Amor na Vida e na Morte
Jannerson Xavier
 
A conversa está tensa. Fizemos um grupo de discussão em meu quarto. Eu, meus sentimentos, minhas lembranças, meus medos e minhas culpas. O recinto está totalmente escuro. Toda a casa está. Eu me encontro em minha cama, deitado, com a mulher que amo a dormir em meus braços. Olho para o limbo entre eu e o teto, e para meu redor, onde todos os outros estão de pé, olhando fixamente para mim. Eu não posso vê-los, mas sinto seus olhares. É como uma terapia intensiva. O paciente: eu. Isso é uma atitude desesperada. O último dos recursos. Um trauma para me fazer abrir os olhos, para me acordar. Um choque anafilático de silêncio.
           
Minhas lembranças tratam de começar rapidamente. Elas me dizem o motivo pelo qual eu estou aqui. É como que uma injeção de dor direto no coração. Eu posso novamente sentir o odor, o calor, o amor. Tenro e fértil. Era um amor platônico concretizado, um paradoxo. Algo impossível de ser descrito. A dor é brutal. Minhas lembranças parecem carrascos me castigando como se eu tivesse crucificado Cristo. Eu não grito, sofro em silêncio. Esse é o motivo pelo qual estou aqui. Elas continuam falando como sádicas que se alimentam de minha dor. Naquela noite este mesmo divã em que estou a penar foi a Cama Real, na qual a própria rainha me elevou de plebeu a rei, a um deus. Em meio àquela penumbra que recaía como seda sobre nós, nos amamos. Tudo cessa e o silêncio volta à sala. Minha amada está um pouco fria esta noite. Não é mais a mesma coisa. A escuridão agora pesa como chumbo e é negra como carvão. Como uma calmaria após uma tormenta, meu corpo está anestesiado. Estamos progredindo.
        
    Meus sentimentos tomam a frente e começam seus discursos. Eu, como mero paciente escuto àqueles que me guiaram desde o dia em que minha vida começou a fazer sentido. Ele me diz como me senti no dia seguinte àquele, quando telefonei para minha musa e não conversamos por mais que cinco minutos. Ou no dia depois desse, no qual ela se recusou a vir à minha casa. Isso começa a me entristecer e parece que o peso do mundo todo está sobre mim. Sendo mais piedosos do que as malditas lembranças, os sentimentos esperam pacientes enquanto eu soluço e me afogo em lágrimas. Ela não me ouve. Isso parece mais um julgamento. Restabeleço-me emocionalmente, se é que ainda me lembro como é isso, e eles continuam. Recordo-me agora do dia em que, com um buquê de flores na mão, bati à sua porta e um homem atendeu. Eu não disse uma palavra e saí. Seu silêncio era a prova de minhas suspeitas.

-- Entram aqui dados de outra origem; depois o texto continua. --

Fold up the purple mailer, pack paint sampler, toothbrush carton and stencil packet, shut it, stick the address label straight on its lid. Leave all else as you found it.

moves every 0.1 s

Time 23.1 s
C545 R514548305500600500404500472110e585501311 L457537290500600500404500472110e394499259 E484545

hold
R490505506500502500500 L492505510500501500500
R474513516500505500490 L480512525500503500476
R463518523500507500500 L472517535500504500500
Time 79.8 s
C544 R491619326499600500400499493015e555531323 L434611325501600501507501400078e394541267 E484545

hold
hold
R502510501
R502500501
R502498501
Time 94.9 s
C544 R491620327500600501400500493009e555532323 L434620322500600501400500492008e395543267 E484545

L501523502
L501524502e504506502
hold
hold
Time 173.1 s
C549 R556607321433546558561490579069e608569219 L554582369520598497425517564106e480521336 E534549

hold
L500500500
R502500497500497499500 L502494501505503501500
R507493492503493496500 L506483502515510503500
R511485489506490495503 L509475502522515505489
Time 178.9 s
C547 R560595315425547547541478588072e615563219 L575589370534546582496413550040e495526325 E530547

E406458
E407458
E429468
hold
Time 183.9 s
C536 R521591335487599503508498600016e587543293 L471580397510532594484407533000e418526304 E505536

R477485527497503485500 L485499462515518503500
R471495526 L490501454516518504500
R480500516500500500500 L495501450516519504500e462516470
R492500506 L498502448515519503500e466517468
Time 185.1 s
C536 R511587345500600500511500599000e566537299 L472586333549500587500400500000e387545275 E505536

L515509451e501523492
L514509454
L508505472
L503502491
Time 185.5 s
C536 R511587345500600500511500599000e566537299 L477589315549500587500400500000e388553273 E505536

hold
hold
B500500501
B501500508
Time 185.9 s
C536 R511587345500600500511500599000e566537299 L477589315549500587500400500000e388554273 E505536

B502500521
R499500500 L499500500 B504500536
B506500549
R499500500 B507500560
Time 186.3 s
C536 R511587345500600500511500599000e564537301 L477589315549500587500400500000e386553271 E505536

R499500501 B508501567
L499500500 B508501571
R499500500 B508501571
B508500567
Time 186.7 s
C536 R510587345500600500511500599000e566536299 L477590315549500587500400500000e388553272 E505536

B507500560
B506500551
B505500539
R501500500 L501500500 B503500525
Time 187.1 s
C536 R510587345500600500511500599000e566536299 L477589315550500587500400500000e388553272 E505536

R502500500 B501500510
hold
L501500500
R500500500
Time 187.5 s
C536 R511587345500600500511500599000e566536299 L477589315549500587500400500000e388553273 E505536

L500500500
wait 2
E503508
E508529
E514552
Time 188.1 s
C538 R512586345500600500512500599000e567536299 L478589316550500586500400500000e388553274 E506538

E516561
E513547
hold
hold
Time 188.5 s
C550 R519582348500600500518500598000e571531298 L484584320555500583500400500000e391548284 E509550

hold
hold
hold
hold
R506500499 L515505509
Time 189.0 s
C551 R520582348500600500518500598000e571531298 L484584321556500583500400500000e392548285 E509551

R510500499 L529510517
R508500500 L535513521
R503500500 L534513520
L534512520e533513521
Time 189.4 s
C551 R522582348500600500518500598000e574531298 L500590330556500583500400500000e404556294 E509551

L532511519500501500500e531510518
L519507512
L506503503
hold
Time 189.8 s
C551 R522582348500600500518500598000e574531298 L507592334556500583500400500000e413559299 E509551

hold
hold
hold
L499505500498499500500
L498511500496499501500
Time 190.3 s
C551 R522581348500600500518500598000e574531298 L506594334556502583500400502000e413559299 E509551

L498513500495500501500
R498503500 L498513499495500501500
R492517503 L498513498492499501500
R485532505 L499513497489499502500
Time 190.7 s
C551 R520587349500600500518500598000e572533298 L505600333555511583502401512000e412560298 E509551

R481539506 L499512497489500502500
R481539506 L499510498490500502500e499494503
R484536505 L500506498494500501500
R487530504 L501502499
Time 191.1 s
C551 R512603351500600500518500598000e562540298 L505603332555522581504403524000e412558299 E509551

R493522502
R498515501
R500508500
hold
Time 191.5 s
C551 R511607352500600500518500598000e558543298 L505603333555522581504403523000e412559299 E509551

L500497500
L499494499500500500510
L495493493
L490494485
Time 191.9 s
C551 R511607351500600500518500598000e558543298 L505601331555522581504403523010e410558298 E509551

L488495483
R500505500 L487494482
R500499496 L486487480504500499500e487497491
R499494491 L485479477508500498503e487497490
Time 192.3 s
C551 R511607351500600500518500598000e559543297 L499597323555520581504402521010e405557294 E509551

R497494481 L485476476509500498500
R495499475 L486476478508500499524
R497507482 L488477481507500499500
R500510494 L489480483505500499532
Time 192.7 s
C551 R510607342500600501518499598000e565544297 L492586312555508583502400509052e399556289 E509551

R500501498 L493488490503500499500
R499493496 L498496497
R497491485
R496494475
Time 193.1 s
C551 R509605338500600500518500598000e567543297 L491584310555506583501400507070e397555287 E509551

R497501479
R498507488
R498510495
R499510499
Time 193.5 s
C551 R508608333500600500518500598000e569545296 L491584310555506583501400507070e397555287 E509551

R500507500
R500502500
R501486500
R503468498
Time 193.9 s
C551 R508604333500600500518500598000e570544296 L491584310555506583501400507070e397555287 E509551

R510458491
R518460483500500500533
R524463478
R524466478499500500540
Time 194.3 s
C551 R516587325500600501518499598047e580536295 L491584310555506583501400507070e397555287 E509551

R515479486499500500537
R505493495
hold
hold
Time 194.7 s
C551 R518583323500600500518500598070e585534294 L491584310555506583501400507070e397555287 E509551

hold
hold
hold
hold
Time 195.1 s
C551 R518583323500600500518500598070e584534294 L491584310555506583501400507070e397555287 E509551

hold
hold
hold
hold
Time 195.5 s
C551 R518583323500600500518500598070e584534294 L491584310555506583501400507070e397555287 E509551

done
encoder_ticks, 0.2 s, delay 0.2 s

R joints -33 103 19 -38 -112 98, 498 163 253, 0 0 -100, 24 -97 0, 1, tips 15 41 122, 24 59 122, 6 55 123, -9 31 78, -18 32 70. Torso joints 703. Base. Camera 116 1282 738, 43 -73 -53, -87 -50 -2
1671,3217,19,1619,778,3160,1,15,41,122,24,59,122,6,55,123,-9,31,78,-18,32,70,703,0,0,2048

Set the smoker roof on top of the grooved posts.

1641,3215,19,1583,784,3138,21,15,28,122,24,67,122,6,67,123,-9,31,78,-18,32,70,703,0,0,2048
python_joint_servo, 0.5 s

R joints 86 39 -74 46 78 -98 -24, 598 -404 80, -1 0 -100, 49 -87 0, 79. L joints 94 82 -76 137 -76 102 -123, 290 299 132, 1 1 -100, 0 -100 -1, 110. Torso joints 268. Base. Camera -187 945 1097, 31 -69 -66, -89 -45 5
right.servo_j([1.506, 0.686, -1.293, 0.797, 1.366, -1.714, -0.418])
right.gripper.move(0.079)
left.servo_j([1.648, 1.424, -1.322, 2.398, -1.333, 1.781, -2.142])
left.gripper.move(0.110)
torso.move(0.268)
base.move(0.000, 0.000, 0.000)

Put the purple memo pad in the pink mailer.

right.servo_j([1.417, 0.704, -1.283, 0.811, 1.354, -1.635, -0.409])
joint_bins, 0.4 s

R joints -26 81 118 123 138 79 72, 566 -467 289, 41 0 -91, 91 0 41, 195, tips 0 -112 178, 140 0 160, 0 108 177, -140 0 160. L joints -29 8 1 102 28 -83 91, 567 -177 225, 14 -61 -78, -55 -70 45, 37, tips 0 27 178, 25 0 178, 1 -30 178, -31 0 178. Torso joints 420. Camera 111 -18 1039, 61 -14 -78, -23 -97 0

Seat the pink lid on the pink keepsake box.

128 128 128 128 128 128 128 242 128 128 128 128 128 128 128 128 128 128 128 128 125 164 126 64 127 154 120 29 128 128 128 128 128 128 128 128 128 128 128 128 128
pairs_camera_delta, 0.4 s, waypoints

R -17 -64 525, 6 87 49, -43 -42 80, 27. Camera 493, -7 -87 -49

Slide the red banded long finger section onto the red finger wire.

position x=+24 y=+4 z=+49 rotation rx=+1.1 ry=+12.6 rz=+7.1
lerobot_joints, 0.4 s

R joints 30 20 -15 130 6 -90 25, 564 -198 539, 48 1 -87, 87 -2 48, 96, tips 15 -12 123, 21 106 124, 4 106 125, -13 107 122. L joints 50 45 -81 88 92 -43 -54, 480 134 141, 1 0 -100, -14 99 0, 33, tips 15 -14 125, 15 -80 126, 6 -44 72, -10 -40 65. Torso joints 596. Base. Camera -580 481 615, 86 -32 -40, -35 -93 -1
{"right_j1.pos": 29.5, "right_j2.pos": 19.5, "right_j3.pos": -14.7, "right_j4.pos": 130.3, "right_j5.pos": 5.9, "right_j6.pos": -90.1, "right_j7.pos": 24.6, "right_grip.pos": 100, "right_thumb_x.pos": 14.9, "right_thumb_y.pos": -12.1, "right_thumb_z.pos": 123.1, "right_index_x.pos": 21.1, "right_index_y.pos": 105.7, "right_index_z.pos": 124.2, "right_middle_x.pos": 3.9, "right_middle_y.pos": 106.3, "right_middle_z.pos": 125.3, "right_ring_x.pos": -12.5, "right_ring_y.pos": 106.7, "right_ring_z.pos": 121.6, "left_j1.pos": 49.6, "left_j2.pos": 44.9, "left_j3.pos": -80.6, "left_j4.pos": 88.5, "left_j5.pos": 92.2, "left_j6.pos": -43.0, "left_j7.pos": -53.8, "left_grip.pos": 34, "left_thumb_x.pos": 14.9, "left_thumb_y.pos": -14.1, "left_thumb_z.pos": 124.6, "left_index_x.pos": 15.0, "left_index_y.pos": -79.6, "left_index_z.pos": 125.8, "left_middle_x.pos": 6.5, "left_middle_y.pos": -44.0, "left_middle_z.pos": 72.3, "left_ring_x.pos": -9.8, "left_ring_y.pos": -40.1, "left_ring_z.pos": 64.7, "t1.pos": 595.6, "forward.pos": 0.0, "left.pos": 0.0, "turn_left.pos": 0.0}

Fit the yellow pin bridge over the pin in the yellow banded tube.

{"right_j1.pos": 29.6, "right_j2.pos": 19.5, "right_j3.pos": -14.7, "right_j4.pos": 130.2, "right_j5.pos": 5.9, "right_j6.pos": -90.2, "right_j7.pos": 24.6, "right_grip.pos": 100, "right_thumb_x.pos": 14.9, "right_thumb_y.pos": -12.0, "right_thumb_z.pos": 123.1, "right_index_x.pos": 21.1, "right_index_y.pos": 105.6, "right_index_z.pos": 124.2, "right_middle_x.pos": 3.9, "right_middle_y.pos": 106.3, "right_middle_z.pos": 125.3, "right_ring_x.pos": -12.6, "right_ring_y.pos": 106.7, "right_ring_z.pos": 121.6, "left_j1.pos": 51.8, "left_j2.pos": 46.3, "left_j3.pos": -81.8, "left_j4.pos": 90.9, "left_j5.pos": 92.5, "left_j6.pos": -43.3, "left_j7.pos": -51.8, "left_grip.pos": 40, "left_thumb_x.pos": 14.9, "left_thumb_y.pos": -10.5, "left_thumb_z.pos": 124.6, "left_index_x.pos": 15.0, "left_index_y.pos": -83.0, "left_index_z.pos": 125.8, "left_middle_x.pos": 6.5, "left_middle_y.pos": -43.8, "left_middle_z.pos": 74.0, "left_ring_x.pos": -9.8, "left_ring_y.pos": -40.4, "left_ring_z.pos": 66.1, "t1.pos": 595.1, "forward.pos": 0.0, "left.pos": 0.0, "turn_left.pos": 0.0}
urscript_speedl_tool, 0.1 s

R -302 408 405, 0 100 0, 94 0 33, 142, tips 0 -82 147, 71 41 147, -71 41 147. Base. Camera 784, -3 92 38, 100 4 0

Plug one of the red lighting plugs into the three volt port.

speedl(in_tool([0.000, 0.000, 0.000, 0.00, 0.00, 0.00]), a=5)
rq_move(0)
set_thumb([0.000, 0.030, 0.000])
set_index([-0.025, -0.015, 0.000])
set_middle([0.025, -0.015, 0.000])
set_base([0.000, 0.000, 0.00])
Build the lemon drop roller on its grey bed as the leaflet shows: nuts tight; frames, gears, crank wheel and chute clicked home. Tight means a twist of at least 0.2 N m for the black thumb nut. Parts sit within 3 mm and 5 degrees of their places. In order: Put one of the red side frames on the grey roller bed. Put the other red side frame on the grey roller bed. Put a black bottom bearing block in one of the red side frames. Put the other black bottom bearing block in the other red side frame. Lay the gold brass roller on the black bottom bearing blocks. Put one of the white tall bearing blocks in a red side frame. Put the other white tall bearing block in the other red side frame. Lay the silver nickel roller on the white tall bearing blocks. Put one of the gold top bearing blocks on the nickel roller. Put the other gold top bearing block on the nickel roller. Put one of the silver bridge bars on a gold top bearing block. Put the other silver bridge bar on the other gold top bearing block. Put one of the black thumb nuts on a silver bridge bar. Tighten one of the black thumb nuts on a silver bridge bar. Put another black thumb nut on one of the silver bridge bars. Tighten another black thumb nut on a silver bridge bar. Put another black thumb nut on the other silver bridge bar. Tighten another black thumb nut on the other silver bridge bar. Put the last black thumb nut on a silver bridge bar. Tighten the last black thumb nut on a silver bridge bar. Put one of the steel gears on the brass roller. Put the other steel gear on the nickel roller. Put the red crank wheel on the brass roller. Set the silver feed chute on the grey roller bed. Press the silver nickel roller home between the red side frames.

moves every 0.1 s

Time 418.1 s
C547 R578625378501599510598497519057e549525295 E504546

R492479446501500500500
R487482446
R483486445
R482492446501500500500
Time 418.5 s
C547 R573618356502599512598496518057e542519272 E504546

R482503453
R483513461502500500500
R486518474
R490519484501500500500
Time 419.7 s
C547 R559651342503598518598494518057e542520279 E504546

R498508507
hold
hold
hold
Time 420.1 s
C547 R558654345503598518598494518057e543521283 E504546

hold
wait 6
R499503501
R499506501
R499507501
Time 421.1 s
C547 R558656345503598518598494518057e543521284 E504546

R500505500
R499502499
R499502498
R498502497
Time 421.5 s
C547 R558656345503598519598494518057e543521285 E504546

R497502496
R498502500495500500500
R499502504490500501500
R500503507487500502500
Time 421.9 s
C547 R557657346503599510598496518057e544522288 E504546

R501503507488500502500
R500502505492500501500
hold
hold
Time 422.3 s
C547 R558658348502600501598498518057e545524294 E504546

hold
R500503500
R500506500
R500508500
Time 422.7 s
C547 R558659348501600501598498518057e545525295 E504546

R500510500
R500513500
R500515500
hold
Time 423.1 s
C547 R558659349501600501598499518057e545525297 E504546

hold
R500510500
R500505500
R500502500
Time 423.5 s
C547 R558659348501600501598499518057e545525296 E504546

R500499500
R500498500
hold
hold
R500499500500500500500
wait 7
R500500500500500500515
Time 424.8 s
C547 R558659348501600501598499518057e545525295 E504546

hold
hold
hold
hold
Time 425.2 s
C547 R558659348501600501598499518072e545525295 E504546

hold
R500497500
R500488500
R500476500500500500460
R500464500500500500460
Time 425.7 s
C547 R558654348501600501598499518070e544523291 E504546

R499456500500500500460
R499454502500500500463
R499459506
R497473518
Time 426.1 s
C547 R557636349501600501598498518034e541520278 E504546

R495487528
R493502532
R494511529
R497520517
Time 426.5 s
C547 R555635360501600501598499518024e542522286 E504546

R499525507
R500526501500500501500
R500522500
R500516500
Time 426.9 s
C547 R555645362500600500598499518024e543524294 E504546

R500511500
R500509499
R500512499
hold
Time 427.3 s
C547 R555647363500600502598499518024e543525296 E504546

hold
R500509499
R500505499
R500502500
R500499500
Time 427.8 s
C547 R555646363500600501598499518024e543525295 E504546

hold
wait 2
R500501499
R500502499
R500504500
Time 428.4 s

     Uma espada, uma flecha, uma lança! Nenhuma delas encravadas dez vezes em meu coração poderia me causar tantos ferimentos. E nem a vi! Eu sangrava lágrimas e em minha casa o chão vivia úmido. Tranquei este quarto como um templo sagrado de culto à deusa do amor e da traição. O sentimento de ira, pelo qual troquei as lágrimas que derramava, volta à tona. O quarto escuro já está quase escarlate tamanho o fogo em meus olhos quando tudo pára. O telefone tocou naquele dia. Atendi. Uma voz, como que uma canção tímida do outro lado da linha, dizia que apareceria em minha casa. Teria estourado fogos de artifício se os tivesse naquele momento.

     Uma fração de momento depois ela chegou à minha casa. Eu havia preparado um champanhe para recebê-la mas ela veio como se trouxesse uma nuvem negra sobre ela. Entrou, parou em minha frente e disse para que eu a deixasse em paz. Disse que nos últimos três dias, desde que nos conhecêramos, eu não a deixava um segundo sequer. Acho que me enganei. Acho que o que entrou por aquela porta foi um aríete destruindo o que restava de minhas fortificações. Ela se virou rapidamente e seus cabelos dançaram pela minha face. Aquele aroma. Seria a última vez que o sentiria.

     Não! Meus medos, que nesse exato momento estão me olhando com sorrisos doentios, começaram a me controlar como se eu fosse um mero títere. Peguei a garrafa de champanhe, que estava próxima e a despedacei em sua cabeça. Só de me recordar, parece que estou sendo esmagado por uma prensa. Na hora, porém, eu não sentia nada. Eu não era eu. Ela, molhada, foi ao chão depois de um grito rápido, que ainda ecoa em minha cabeça. O que se seguiu foi rápido e silencioso. Lembro-me de minha vista turva indo até a cozinha, pegando uma faca e voltando até o corpo esticado no chão. Três facadas foram suficientes para satisfazer o desejo assassino de algum dos meus amaldiçoados sentimentos. Talvez por isso eles estejam mais calmos. Sinto agora que eu também estou frio.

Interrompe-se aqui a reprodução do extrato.